Make One-Shot Video Object Segmentation Efficient Again
A hard-to understand paper that builds on top of OSVOS, with fusion of various technologies.
Video Object Segmentation (VOS) describes the task of segmenting a set of objects in each frame of a video. Why wouldn’t a Mask R-CNN work out of the box? First, theres’ video, so you got temporal info. Second, you may specify any object and ask the model to track it.
Use Mask R-CNN
Instead of using VGG-16 as OSVOS, it direcly fine-tune Mask R-CNN. So a better network plus we already got the mask. Also use Lovász-Softmax loss and group normalization
Meta Learning
OSVOS uses transfer learning.
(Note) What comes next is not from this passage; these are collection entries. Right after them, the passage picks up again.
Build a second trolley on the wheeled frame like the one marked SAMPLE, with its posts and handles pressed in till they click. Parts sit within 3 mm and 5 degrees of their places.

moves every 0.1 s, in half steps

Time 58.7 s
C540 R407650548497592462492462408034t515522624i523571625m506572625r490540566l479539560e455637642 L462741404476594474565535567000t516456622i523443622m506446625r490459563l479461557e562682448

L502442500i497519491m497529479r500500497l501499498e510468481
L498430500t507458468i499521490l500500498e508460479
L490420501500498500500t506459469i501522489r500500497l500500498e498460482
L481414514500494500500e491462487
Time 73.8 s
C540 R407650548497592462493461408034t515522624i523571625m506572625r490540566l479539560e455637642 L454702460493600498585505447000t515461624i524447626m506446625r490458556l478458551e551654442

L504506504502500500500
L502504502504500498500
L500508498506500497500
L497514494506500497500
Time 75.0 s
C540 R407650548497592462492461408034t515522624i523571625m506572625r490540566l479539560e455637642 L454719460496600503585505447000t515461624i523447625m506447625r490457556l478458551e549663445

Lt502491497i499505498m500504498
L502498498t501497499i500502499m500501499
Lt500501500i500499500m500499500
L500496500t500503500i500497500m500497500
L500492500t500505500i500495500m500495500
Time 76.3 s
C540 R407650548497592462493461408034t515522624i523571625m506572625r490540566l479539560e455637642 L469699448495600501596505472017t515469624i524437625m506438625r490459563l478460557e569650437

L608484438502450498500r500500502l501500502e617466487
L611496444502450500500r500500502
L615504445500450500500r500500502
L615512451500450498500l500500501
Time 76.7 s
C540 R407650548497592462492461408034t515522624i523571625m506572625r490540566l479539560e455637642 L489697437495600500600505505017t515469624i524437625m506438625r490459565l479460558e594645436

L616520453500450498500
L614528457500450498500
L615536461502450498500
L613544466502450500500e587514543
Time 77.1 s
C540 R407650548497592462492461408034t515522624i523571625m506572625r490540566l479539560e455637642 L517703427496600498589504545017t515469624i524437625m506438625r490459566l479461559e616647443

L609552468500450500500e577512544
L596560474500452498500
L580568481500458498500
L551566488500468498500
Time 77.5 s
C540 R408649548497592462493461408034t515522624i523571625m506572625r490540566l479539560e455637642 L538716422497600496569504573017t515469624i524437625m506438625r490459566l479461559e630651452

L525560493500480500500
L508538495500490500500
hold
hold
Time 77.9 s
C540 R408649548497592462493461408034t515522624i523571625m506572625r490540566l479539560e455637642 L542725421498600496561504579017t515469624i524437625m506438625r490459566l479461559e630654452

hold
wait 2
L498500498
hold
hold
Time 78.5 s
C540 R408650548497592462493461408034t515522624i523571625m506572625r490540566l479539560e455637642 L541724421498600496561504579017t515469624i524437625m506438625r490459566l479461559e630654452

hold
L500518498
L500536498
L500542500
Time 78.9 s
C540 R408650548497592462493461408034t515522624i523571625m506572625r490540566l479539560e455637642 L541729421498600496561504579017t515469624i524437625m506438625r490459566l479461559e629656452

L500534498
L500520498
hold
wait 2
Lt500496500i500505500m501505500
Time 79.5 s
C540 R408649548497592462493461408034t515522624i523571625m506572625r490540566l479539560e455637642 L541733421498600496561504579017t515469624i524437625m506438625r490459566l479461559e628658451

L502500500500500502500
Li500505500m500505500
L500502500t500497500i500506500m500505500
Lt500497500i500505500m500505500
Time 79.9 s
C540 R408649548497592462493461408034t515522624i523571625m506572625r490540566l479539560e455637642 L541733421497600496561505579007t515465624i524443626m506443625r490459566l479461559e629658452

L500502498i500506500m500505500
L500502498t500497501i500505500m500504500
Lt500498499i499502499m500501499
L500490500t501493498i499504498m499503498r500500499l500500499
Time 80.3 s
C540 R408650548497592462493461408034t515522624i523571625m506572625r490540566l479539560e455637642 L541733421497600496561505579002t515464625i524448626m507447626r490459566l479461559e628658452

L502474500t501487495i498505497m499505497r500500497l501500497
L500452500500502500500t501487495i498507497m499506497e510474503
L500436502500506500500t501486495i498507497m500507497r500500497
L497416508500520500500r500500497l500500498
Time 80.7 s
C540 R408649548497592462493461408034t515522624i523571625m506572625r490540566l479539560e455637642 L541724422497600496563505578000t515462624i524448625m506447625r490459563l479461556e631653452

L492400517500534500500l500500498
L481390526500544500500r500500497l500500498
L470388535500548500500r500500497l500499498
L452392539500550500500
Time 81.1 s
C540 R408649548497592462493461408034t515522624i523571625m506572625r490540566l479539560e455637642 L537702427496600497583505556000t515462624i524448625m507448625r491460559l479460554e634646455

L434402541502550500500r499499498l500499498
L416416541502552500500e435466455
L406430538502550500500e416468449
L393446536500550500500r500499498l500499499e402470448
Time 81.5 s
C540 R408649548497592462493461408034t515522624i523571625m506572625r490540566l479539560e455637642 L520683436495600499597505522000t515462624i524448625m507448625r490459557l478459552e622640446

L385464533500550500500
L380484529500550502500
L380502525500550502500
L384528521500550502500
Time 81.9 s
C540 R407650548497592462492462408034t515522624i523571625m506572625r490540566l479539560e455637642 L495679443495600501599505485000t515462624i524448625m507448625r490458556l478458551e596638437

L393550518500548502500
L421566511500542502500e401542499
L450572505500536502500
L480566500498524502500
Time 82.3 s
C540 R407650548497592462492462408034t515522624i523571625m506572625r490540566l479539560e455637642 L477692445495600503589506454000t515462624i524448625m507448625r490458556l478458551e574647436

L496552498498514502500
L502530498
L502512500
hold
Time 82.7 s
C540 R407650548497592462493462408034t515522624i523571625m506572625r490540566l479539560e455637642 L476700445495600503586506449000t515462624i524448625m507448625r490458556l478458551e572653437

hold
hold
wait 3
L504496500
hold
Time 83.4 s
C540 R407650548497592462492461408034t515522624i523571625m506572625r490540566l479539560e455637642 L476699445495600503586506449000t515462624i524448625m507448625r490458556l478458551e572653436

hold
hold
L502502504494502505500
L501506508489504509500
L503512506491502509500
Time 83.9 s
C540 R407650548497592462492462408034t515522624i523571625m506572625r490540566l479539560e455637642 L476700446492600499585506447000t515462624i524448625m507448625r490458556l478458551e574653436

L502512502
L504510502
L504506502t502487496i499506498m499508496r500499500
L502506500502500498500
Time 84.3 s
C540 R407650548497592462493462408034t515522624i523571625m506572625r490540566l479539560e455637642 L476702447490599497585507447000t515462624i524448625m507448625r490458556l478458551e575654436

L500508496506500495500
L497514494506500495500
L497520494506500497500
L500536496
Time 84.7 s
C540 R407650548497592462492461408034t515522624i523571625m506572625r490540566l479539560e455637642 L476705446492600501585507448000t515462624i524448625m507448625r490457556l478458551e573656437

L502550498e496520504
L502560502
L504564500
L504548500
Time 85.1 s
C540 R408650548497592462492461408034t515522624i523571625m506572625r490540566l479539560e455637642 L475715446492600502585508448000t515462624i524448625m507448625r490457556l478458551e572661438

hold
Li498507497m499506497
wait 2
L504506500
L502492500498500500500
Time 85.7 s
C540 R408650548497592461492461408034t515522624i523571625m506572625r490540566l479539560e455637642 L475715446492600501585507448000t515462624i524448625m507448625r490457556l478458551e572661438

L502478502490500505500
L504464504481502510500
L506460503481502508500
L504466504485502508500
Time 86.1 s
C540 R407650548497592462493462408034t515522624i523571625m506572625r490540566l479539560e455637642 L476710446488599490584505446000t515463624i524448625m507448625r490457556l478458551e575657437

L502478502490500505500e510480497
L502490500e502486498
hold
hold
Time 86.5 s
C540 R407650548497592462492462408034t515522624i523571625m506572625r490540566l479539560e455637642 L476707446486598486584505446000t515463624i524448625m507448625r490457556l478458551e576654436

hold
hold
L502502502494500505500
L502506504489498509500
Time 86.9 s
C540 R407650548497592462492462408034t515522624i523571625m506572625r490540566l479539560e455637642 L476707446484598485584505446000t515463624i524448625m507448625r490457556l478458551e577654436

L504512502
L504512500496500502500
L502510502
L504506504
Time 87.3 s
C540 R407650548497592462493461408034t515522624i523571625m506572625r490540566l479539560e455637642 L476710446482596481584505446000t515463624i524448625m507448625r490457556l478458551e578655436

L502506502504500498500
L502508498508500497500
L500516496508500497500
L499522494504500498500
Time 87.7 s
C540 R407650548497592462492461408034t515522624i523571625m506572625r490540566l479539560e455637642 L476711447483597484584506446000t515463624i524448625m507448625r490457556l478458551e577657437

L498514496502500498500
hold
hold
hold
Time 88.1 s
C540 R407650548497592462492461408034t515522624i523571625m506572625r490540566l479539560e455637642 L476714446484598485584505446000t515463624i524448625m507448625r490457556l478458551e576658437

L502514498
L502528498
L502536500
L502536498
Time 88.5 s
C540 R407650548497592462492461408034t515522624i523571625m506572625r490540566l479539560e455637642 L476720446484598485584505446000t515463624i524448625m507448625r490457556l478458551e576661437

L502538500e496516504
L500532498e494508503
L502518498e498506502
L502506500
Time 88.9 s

Not good enough. Let’s us Meta Learning. Specifically, follow How to train your MAML, which gives some tricks for training MAML. Learning rate is also learned, on neuron level.
Other stuff
- Bounding Box Propagation. Like Tractor, extend RPN proposals with detected box from previous frame, with random transformations. Note that’s different from MaskTrack, which tries to learn that transformation.
- Online adaption. I don’t know what this means.
Ablation study everyone is waiting for
More on eval: it claims it gets a huge boost from meta learning, but the number does not match vanilla OSVOS’s. It’s also not as good as state-of-the-art that time, STM.